Le confinement de la population a totalement bouleversé les habitudes de consommation des français à l’approche de Pâques. Comme pour beaucoup de pays producteurs, face à une demande moindre, la France a choisi de privilégier sa production aux viandes d’import et a beaucoup misé sur la communication autour du made in France. Les efforts de la filière semblent avoir porté leurs fruits puisqu’à quelques jours seulement de Pâques, les agneaux surnuméraires semblent avoir trouvé leur débouché, mais au prix d’une forte baisse de valeur.

La cotation française s’effondre pour Pâques

Compte-tenu de l’instabilité de la demande des français, toute la chaine d’approvisionnement est perturbée : les commandes des distributeurs aux abatteurs puis aux éleveurs se font quasiment au jour le jour. Après une forte hausse en semaine 12 puis un effondrement en semaine 13, les abattages de la semaine 14 (se terminant le 5 avril) se seraient redressés selon les données d’Ovinfos, fournies par Interbev (suivi des principaux abatteurs français représentant les ¾ de la production nationale). Les reports de la semaine 13 auraient été très importants mais les abattages de la semaine 14, même si en recul par rapport à l’an passé, auraient permis de rattraper les reports de la semaine 13, selon l’interprofession. En semaine 15, les achats des français seraient particulièrement dynamiques (déjà en bonne voie en semaine 14) et presque tout aurait été vendu.

Les reports des sorties auraient fortement ralenti à l’approche de Pâques, grâce aux engagements de l’ensemble des opérateurs de la filière et à la communication collective autour l’agneau français.
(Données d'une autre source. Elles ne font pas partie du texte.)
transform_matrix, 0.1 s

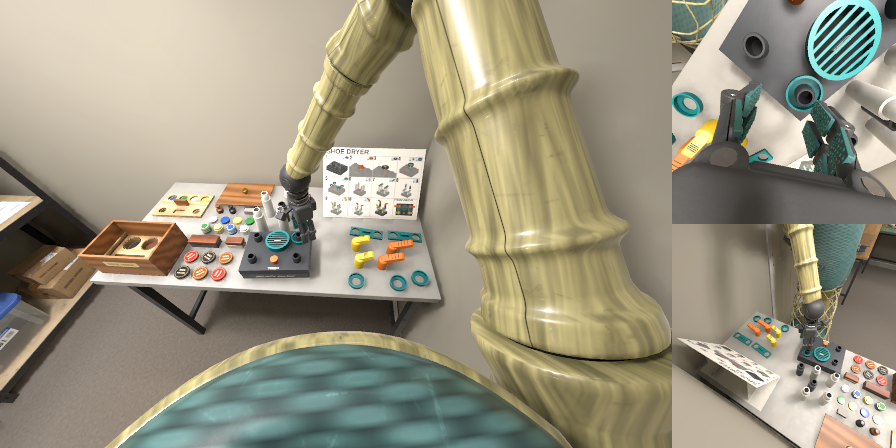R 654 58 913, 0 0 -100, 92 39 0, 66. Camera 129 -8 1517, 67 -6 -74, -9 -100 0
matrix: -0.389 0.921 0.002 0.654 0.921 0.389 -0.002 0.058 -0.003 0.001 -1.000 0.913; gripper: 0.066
Concernant l’export en vif, le retard pris depuis début mars aurait été résorbé en semaine 15 et les exportateurs se réapprovisionneraient progressivement pour de nouveaux envois après Pâques. Les envois de bétail en vif vers l’Espagne étaient en effet baissiers sur les semaines 11 à 13 de 2020, comparativement à 2019. Le manque de personnel de certains opérateurs et les problèmes de transport expliquent ces difficultés, mais les frontières restent ouvertes.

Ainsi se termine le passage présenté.